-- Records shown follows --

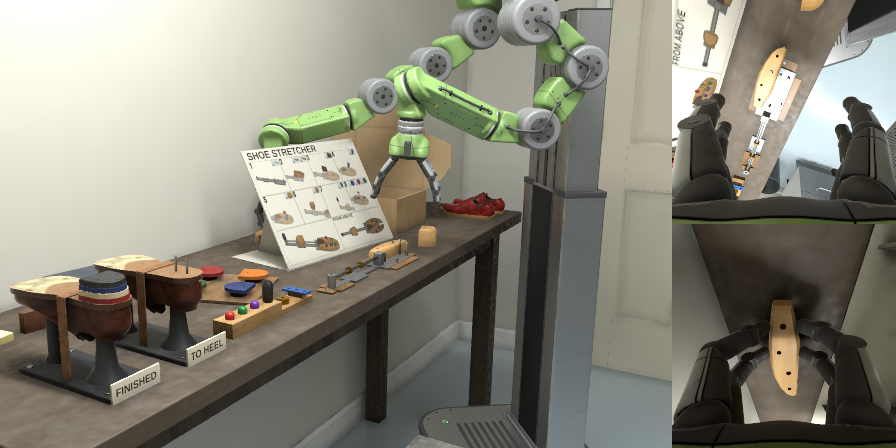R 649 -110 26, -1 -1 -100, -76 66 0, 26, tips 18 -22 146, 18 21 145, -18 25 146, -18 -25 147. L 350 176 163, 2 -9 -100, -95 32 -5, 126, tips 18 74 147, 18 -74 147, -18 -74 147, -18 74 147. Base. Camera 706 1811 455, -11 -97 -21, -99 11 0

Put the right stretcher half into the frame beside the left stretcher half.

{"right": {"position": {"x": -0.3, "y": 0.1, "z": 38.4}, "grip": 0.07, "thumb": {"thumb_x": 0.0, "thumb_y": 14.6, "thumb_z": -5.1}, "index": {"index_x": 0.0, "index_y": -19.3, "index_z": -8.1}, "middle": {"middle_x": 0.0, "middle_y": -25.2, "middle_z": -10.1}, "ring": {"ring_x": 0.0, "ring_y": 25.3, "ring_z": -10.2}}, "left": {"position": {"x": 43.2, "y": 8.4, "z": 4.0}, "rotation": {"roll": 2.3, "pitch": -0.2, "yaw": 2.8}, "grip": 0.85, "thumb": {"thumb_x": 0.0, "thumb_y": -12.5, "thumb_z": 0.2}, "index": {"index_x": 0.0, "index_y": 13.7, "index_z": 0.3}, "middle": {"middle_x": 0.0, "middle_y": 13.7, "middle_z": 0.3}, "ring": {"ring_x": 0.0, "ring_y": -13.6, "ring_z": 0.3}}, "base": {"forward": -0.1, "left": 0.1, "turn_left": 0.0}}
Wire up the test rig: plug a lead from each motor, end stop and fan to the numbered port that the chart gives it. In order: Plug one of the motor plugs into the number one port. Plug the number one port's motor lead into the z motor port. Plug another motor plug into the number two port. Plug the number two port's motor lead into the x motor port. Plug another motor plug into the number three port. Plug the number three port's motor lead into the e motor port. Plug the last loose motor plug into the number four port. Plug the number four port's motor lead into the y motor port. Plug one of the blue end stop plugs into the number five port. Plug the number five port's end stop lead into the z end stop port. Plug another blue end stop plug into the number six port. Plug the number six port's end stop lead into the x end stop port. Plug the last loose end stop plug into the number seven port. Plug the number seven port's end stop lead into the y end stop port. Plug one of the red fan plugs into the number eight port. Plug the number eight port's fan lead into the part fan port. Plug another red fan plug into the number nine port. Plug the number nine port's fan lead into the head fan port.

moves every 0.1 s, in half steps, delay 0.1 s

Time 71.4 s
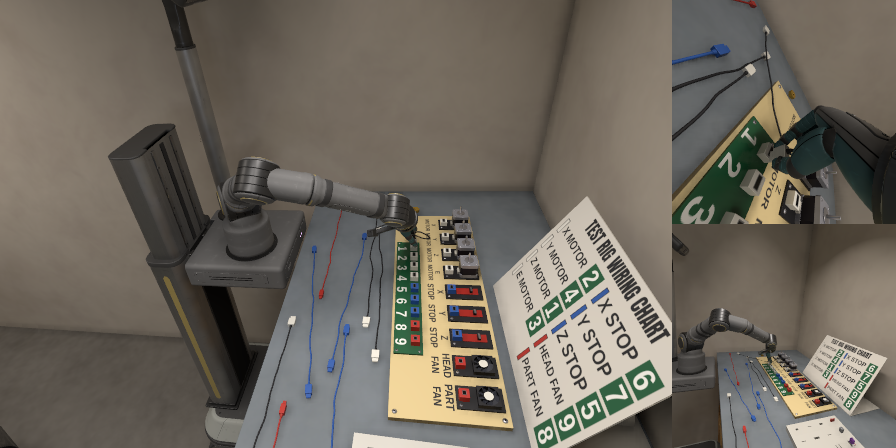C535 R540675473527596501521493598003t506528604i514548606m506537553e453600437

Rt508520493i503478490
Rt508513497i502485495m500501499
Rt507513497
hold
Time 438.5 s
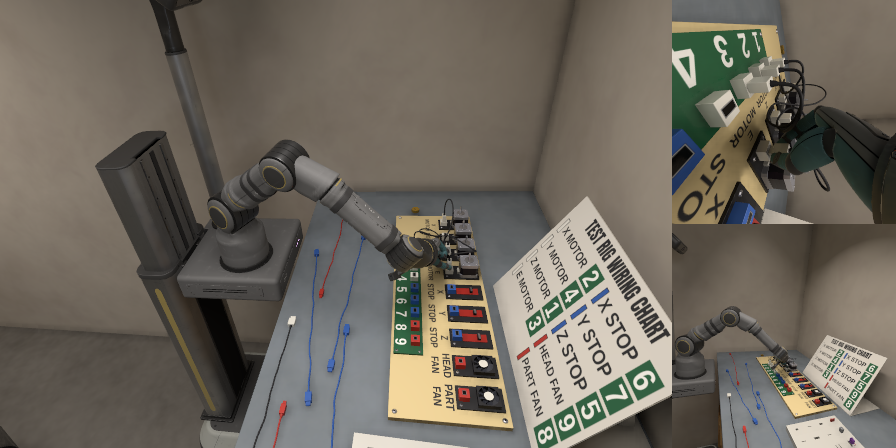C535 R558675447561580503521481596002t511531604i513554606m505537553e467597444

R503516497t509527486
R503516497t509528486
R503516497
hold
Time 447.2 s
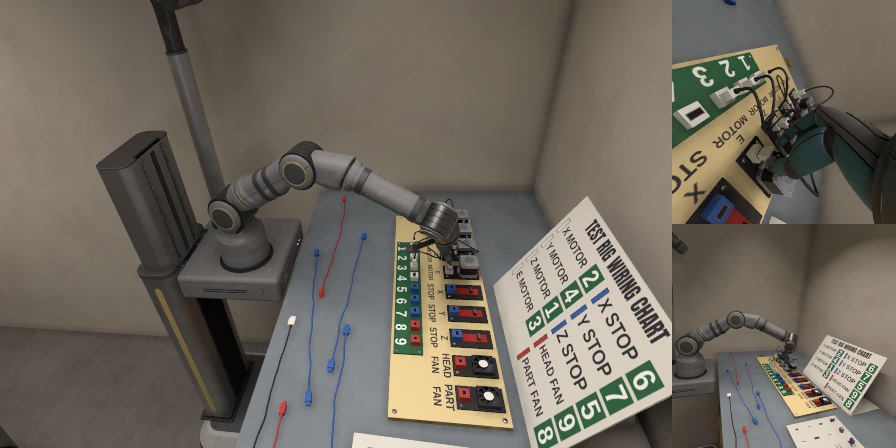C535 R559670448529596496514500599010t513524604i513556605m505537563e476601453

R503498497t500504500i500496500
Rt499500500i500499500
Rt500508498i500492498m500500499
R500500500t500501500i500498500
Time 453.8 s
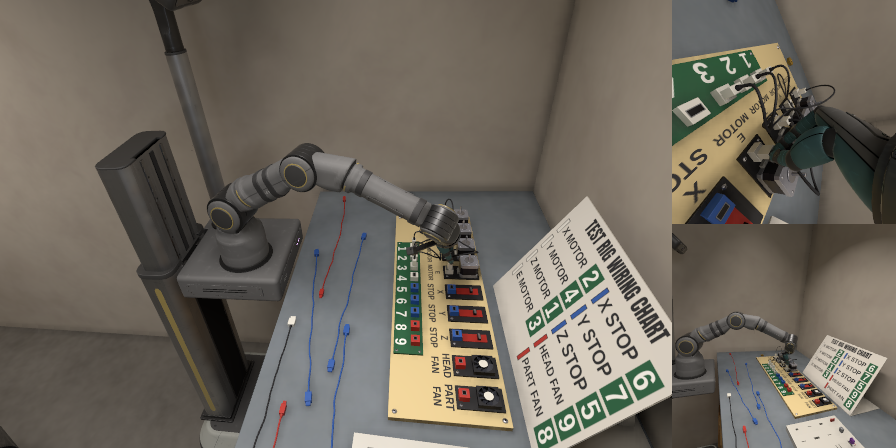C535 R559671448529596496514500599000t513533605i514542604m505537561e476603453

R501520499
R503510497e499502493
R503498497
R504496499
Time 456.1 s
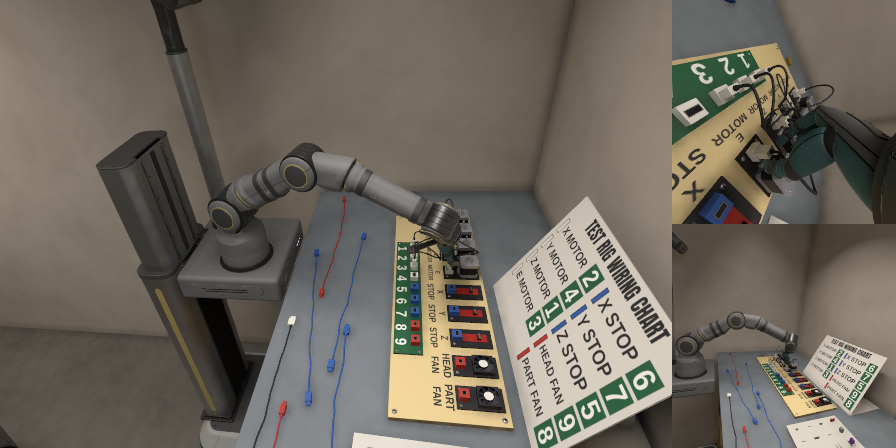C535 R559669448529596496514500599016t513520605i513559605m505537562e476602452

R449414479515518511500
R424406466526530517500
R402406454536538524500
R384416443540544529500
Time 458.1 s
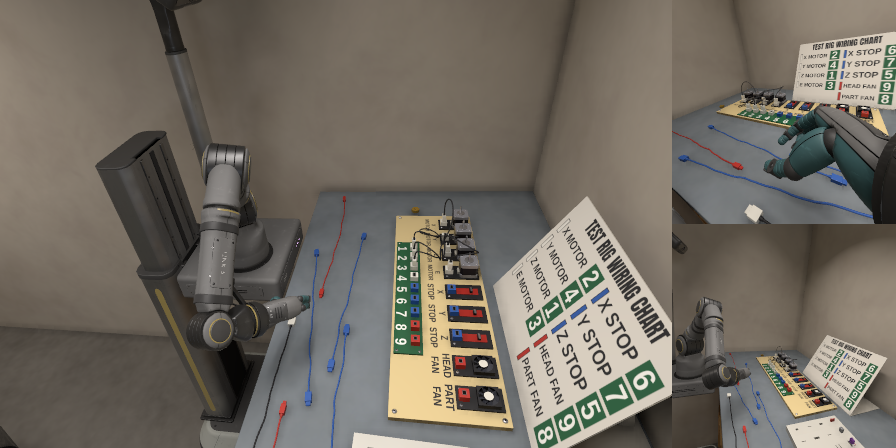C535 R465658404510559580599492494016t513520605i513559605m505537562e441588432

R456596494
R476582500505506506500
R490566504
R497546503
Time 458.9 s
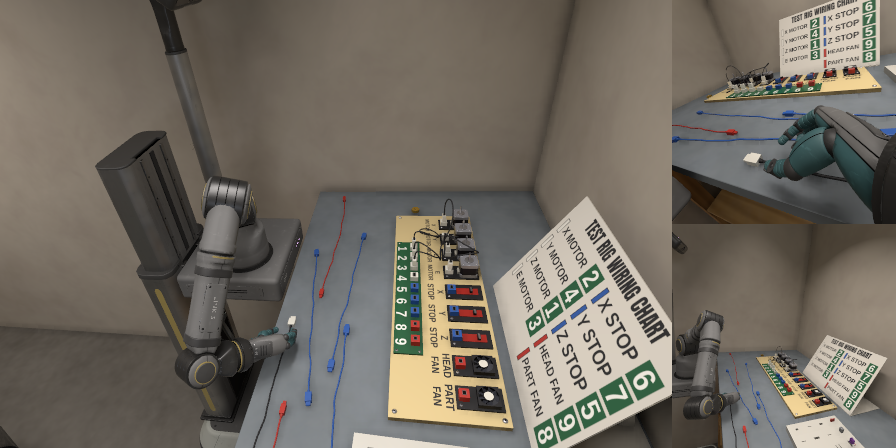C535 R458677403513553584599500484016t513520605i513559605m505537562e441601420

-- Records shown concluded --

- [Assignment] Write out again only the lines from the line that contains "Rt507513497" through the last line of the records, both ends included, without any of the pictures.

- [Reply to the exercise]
Rt507513497
hold
Time 438.5 s
C535 R558675447561580503521481596002t511531604i513554606m505537553e467597444

R503516497t509527486
R503516497t509528486
R503516497
hold
Time 447.2 s
C535 R559670448529596496514500599010t513524604i513556605m505537563e476601453

R503498497t500504500i500496500
Rt499500500i500499500
Rt500508498i500492498m500500499
R500500500t500501500i500498500
Time 453.8 s
C535 R559671448529596496514500599000t513533605i514542604m505537561e476603453

R501520499
R503510497e499502493
R503498497
R504496499
Time 456.1 s
C535 R559669448529596496514500599016t513520605i513559605m505537562e476602452

R449414479515518511500
R424406466526530517500
R402406454536538524500
R384416443540544529500
Time 458.1 s
C535 R465658404510559580599492494016t513520605i513559605m505537562e441588432

R456596494
R476582500505506506500
R490566504
R497546503
Time 458.9 s
C535 R458677403513553584599500484016t513520605i513559605m505537562e441601420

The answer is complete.